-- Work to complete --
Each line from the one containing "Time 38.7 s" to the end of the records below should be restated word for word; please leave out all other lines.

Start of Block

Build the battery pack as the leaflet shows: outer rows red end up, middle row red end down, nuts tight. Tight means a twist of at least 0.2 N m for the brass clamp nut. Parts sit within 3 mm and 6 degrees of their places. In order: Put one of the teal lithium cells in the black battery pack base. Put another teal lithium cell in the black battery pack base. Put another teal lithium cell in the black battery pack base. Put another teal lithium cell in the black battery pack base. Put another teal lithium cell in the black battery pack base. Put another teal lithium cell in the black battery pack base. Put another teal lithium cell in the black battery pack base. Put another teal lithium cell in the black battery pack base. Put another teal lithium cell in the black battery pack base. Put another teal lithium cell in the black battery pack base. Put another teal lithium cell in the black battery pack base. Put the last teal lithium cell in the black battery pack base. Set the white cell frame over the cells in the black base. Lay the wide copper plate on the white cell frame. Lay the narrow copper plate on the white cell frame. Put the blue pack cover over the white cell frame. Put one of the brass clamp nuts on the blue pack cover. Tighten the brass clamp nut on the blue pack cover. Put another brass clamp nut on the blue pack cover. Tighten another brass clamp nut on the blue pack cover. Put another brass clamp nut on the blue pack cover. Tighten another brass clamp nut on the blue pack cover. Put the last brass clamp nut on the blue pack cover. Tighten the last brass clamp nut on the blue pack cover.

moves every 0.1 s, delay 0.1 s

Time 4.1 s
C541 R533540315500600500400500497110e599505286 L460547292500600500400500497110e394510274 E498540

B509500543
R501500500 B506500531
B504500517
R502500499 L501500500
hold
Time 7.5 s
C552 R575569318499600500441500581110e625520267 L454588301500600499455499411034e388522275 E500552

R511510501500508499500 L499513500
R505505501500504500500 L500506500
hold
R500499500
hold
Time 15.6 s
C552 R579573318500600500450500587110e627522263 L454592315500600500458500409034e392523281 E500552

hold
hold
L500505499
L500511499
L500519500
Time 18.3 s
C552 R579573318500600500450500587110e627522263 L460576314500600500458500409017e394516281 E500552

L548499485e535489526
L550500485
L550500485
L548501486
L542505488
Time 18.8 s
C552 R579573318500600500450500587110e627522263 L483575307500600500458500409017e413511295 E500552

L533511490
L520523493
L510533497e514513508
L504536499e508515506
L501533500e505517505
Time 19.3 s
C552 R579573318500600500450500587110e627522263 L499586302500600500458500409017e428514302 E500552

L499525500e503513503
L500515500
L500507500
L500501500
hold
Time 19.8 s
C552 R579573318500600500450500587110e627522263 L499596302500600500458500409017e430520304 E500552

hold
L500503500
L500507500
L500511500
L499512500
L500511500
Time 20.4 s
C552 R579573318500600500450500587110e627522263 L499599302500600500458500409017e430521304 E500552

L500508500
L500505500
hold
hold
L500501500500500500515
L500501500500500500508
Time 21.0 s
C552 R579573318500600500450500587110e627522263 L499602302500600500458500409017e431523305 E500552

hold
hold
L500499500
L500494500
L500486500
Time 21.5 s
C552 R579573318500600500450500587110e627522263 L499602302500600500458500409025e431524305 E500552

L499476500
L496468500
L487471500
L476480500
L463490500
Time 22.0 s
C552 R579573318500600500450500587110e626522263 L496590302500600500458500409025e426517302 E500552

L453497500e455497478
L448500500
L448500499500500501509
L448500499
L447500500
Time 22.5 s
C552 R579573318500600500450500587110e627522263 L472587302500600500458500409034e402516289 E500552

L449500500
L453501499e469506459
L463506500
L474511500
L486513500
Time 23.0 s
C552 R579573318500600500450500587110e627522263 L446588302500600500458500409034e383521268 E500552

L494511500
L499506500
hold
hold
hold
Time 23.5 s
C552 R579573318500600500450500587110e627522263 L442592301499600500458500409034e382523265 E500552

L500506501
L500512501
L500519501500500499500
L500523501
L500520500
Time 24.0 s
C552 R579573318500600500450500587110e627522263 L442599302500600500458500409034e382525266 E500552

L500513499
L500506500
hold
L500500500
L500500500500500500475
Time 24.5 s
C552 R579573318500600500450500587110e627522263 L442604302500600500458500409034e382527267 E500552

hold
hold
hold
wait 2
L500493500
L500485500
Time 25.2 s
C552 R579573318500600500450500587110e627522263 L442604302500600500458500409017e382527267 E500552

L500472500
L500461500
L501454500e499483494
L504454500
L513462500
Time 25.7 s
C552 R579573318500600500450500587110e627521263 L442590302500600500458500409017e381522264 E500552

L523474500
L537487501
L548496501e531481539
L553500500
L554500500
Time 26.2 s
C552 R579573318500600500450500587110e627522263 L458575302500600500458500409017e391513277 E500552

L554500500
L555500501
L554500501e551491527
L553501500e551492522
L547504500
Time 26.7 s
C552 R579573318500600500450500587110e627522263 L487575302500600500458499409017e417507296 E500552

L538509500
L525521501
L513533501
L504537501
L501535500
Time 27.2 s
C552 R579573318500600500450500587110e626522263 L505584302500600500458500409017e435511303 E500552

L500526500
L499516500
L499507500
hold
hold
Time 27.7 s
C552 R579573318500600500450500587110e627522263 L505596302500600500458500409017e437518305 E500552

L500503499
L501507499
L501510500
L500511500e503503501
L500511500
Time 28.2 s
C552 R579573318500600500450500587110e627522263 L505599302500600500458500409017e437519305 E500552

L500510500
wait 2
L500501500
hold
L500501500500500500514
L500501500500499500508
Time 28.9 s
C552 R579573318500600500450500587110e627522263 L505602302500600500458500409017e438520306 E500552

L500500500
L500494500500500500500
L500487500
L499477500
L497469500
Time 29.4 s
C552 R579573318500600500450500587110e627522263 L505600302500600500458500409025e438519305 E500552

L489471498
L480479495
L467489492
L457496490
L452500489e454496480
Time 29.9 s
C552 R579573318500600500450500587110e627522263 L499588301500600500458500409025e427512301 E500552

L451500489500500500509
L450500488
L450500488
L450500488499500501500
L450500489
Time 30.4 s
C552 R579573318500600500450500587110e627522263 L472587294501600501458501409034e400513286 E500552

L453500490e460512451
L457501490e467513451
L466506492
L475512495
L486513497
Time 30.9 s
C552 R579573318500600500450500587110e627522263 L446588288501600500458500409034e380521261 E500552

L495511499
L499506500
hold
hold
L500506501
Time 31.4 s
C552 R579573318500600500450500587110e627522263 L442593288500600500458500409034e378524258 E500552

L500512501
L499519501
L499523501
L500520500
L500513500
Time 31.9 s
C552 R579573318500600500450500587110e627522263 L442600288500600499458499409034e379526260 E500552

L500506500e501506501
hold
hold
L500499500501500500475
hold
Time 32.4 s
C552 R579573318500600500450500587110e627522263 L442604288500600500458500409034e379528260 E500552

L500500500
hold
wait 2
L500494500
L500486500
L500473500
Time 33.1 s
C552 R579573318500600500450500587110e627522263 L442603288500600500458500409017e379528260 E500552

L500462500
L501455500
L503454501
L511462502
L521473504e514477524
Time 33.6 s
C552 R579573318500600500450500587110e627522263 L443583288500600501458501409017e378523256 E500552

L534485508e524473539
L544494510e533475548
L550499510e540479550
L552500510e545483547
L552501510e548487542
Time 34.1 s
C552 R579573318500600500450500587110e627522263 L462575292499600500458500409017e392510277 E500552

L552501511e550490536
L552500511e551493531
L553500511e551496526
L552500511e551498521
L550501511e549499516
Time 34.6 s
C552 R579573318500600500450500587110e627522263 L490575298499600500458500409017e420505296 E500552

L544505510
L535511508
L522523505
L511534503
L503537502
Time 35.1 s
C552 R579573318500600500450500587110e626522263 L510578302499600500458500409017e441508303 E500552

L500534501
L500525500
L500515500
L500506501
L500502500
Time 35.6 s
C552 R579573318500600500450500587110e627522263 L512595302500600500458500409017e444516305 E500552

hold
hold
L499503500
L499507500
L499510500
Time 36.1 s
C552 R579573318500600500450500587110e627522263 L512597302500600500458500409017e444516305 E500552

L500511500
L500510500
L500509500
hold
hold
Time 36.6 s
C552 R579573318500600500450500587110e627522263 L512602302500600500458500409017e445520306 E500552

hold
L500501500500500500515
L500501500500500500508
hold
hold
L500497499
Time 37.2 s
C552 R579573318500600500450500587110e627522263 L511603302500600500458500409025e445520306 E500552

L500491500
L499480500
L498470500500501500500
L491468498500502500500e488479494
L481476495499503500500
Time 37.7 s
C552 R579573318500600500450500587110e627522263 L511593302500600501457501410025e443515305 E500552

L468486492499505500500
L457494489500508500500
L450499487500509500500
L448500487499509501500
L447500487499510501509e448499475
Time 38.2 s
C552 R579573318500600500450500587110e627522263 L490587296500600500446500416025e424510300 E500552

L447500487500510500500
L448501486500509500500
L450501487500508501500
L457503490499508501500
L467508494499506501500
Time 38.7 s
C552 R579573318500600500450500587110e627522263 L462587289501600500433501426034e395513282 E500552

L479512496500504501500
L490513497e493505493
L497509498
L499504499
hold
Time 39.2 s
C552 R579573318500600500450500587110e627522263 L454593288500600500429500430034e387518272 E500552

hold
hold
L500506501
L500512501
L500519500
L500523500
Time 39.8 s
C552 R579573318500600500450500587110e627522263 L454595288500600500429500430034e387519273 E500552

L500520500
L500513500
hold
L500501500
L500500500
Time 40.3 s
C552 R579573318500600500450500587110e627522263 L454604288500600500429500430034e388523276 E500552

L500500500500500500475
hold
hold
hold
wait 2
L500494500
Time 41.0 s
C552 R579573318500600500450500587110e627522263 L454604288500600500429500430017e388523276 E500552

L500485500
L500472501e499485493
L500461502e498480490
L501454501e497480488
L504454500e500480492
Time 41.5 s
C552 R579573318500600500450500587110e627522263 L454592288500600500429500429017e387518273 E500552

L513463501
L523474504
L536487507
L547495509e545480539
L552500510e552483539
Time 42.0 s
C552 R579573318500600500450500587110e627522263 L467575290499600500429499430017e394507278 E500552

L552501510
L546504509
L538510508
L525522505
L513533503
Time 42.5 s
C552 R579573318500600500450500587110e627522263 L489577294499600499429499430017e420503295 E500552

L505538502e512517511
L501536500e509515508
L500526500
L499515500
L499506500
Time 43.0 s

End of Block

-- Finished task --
Time 38.7 s
C552 R579573318500600500450500587110e627522263 L462587289501600500433501426034e395513282 E500552

L479512496500504501500
L490513497e493505493
L497509498
L499504499
hold
Time 39.2 s
C552 R579573318500600500450500587110e627522263 L454593288500600500429500430034e387518272 E500552

hold
hold
L500506501
L500512501
L500519500
L500523500
Time 39.8 s
C552 R579573318500600500450500587110e627522263 L454595288500600500429500430034e387519273 E500552

L500520500
L500513500
hold
L500501500
L500500500
Time 40.3 s
C552 R579573318500600500450500587110e627522263 L454604288500600500429500430034e388523276 E500552

L500500500500500500475
hold
hold
hold
wait 2
L500494500
Time 41.0 s
C552 R579573318500600500450500587110e627522263 L454604288500600500429500430017e388523276 E500552

L500485500
L500472501e499485493
L500461502e498480490
L501454501e497480488
L504454500e500480492
Time 41.5 s
C552 R579573318500600500450500587110e627522263 L454592288500600500429500429017e387518273 E500552

L513463501
L523474504
L536487507
L547495509e545480539
L552500510e552483539
Time 42.0 s
C552 R579573318500600500450500587110e627522263 L467575290499600500429499430017e394507278 E500552

L552501510
L546504509
L538510508
L525522505
L513533503
Time 42.5 s
C552 R579573318500600500450500587110e627522263 L489577294499600499429499430017e420503295 E500552

L505538502e512517511
L501536500e509515508
L500526500
L499515500
L499506500
Time 43.0 s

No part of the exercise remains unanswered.